Let $ SU_2 $ be the group of 2 by 2 unitary matrices with determinant 1. $ SU_2 $ contains the binary icosahedral group $ I^* $ as a closed subgroup. Since $ SU_2 $ is compact and $ I^* $ is a closed subgroup then by Mostow-Palais theorem there exists a representation $ \pi: SU_2 \to GL(V) $ and some $ v \in V $ such that stabilizer of $ v $ $$ \{g \in SU_2: \pi(g)v=v \} $$ is exactly $ I^* $. And thus the orbit of $ v $ $$ \mathcal{O}_v:=\{ \pi(g)v : g\in SU_2 \} $$ is exactly $ SU_2/I^* $, which is the Poincare homology sphere.
The same story is true with $ SO_3(\mathbb{R}) $ and the icosahedral group $ I $. Since $ SO_3(\mathbb{R}) $ is compact and $ I $ is a closed subgroup then again by Mostow Palais there exists some representation $ \pi: SO_3(\mathbb{R}) \to GL(V) $ and some $ v \in V $ such that the stabilizer of $ v $ is $ I $ and the thus the orbit of $ v $ is $ SO_3(\mathbb{R})/I $, which is again the Poincare homology sphere.

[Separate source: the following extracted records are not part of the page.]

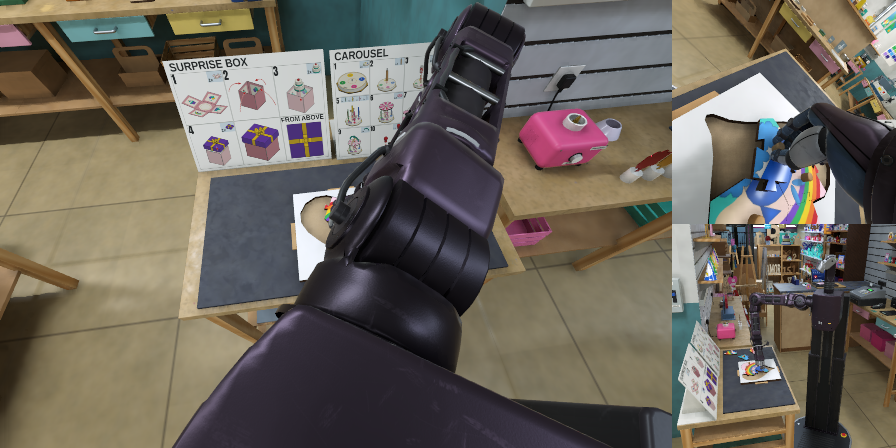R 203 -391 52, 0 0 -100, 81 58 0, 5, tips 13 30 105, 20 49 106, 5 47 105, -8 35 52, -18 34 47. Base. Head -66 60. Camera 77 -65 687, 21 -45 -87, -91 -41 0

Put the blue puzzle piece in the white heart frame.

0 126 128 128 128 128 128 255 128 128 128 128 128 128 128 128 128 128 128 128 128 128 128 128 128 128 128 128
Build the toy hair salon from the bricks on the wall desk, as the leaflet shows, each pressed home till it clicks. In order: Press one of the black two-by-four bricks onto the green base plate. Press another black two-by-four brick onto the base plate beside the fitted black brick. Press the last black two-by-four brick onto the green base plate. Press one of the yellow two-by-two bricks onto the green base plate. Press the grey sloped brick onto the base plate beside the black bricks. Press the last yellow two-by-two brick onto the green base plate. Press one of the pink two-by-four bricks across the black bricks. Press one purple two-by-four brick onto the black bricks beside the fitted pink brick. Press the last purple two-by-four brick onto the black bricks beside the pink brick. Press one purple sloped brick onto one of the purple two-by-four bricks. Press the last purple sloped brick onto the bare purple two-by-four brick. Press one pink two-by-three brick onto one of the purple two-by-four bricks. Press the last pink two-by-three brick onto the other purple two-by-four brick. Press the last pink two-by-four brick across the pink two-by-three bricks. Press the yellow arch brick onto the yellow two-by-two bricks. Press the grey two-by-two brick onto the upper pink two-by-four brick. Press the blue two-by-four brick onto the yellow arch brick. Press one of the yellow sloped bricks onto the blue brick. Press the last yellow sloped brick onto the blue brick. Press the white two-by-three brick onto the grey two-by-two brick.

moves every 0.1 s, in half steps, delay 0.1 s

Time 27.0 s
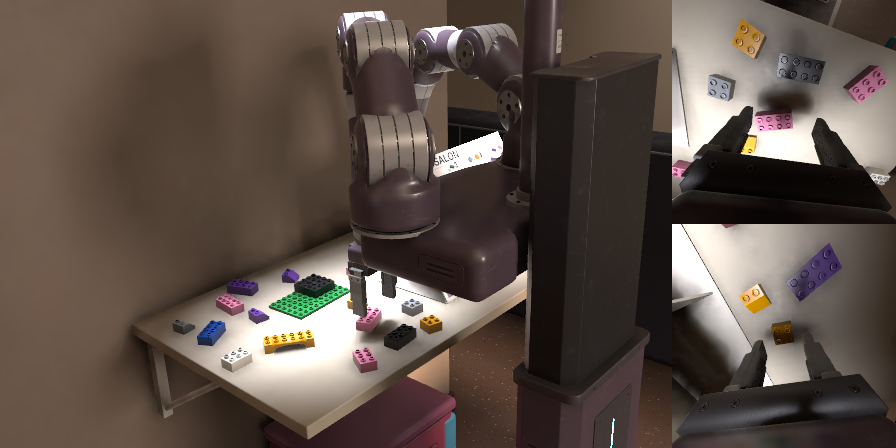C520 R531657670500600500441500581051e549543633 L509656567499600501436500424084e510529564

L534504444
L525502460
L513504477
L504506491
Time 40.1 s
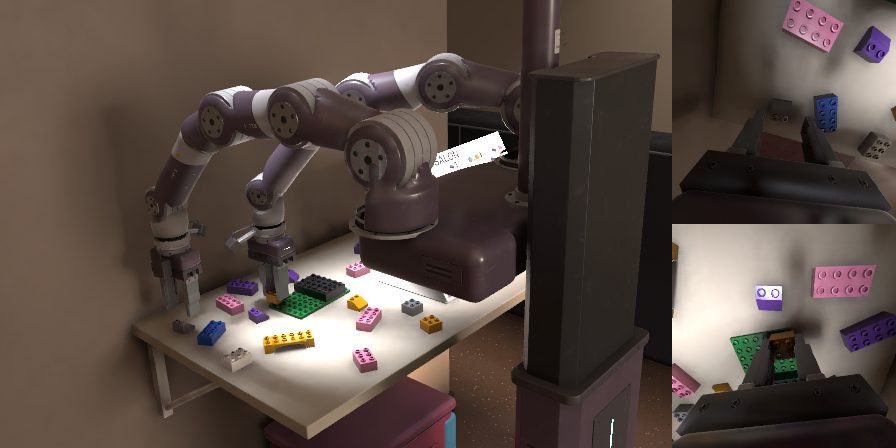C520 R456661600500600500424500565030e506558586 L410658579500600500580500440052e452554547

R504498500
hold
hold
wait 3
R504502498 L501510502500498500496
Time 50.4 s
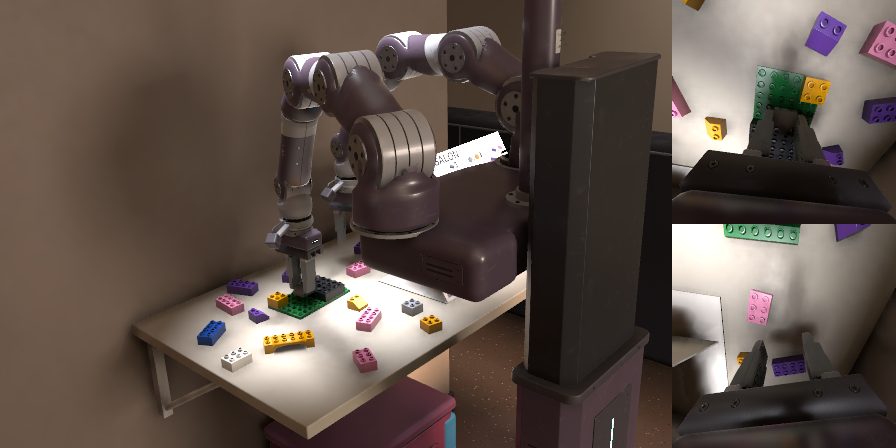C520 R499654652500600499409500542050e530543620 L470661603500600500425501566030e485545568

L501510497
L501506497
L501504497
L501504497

I am looking for some representation $ \pi $ and vector $ v $ such that the orbit of $ v $ is the Poincare homology sphere.
What I have tried so far:
(1) The identity irrep of $ SU_2 $ on $ \mathbb{C}^2 $. All the nonzero vectors have trivial stabilizer and have orbit $ S^3$.
(2) The identity irrep of $ SO_3(\mathbb{R}) $ on $ \mathbb{R}^3 $. All nonzero vectors have stabilizer a circle and orbit a 2 sphere.

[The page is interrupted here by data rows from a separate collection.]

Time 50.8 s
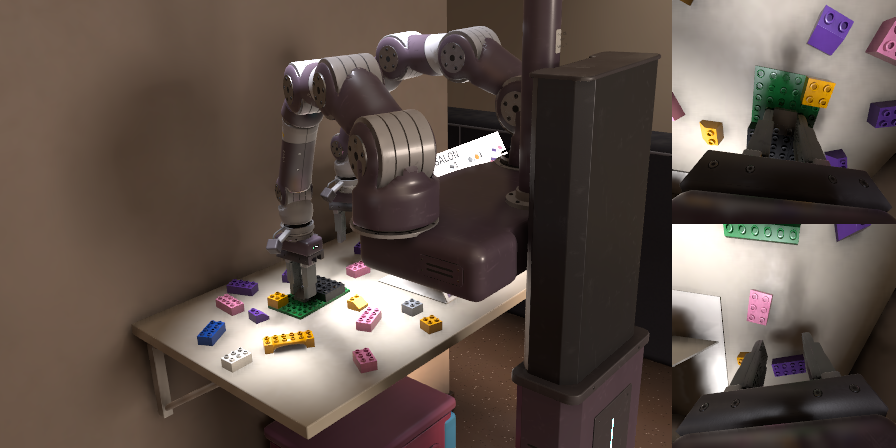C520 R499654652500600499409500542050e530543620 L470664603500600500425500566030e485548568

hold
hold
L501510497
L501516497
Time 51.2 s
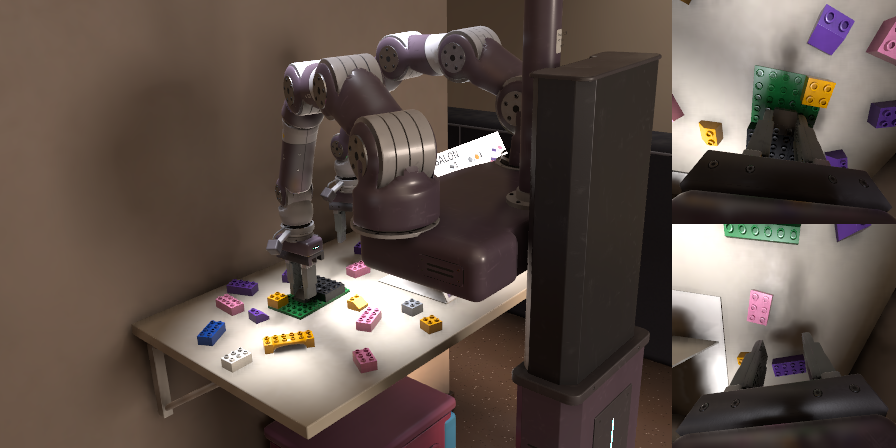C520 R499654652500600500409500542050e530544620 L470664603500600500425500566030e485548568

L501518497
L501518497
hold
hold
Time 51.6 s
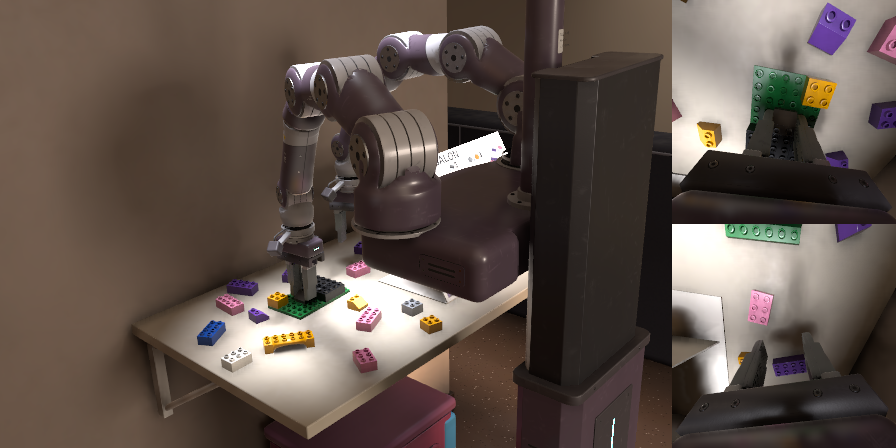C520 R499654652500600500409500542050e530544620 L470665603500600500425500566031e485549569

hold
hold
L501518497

(3) There is an irrep of $ SO_3(\mathbb{R}) $ on the 5 dimensional real vector space of traceless symmetric real 3 by 3 matrices given by conjugation $$ \pi(g)M=gMg^{-1} $$ but since every symmetric matrix is orthogonally diagonalizable every orbit is the orbit of a diagonal matrix and thus either $ \mathbb{RP}^2 $ when there is a repeated eigenvalue or it is the prism manifold with fundamental group the 8 element quaternion group when every eigenvalue is distinct.
Final note:
Although I'm most interested in actually finding the representation $ \pi $ and the vector $ v $, I would also be interested in bounds on the dimension of the such a $ \pi $. Like some sort of equivariant Whitney embedding theorem that says for a manifold $ M $ of dimensions $ n $ with a transitive compact group action then there always exists a representation of dimension $ 2n $ or less which realizes $ M $ as the orbit of some vector.

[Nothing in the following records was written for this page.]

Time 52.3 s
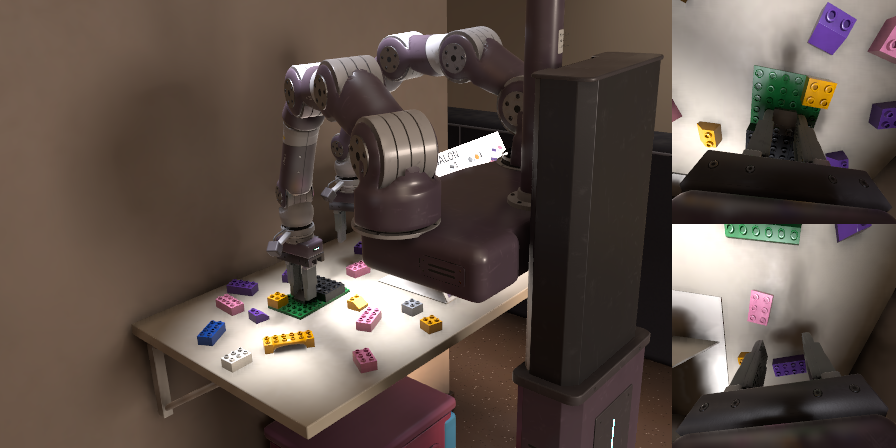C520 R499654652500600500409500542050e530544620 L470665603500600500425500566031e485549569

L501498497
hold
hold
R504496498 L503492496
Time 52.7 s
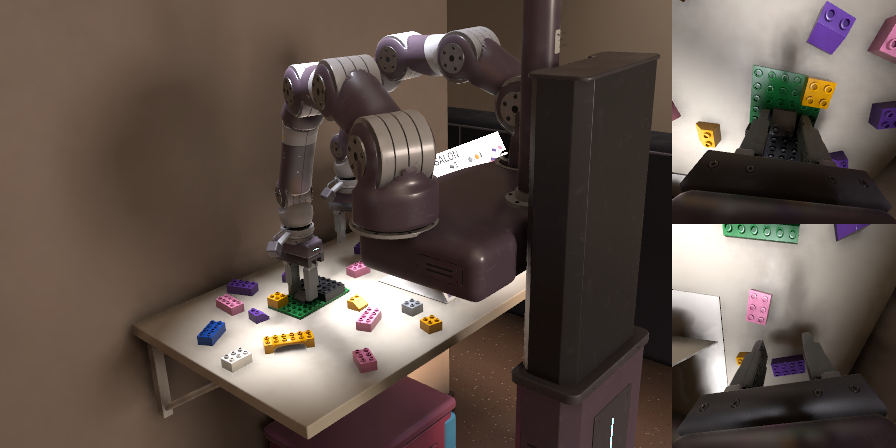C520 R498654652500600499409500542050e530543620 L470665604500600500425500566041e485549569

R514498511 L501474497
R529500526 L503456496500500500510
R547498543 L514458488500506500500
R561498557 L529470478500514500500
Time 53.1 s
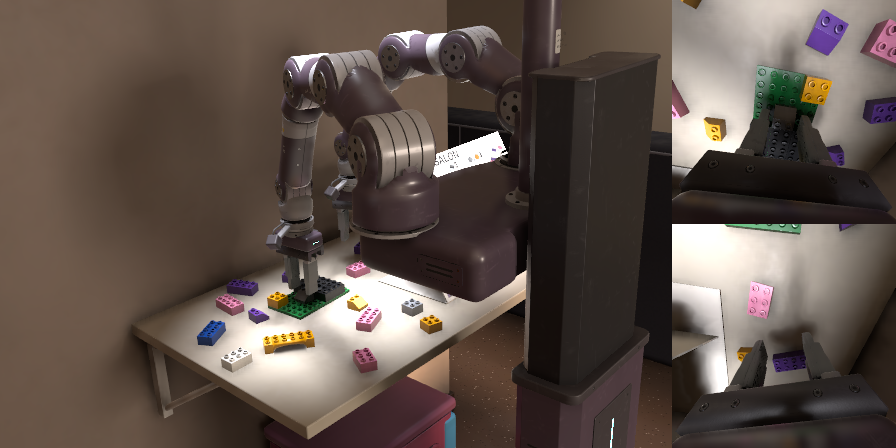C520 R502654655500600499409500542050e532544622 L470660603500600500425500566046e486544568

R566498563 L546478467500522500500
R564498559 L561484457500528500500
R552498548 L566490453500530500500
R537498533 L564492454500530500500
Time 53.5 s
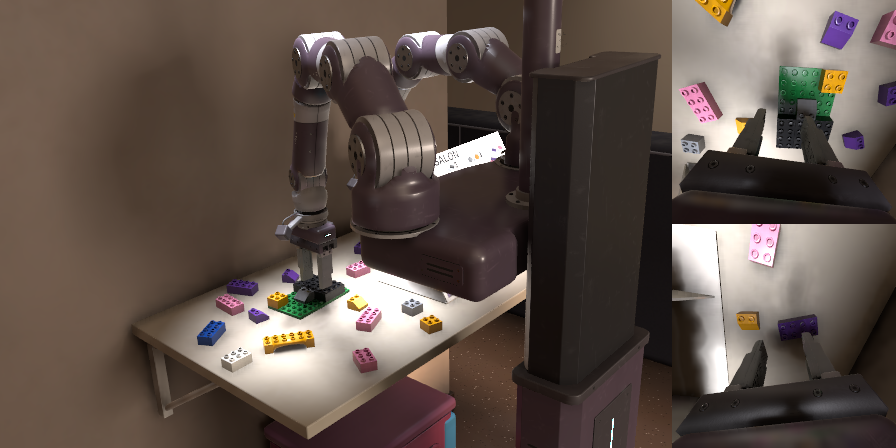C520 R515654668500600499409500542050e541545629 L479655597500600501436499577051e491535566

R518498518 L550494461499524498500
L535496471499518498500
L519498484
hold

The representation of $ SO_3 $ is on the 13 dimensional real vector space of homogeneous degree 6 polynomials in three real variables $ x,y,z $. The vector with stabilizer the icosahedral group (and thus orbit the Poincare homology sphere) is the harmonic polynomial $$ 21(2-\sqrt{5})(x^2-\phi^2y^2)(y^2-\phi^2z^2)(z^2-\phi^2x^2)+(x^2+y^2+z^2)^3 $$ where $ \phi $ is the golden ratio. 13 is the minimal dimension for which such an orbit arises.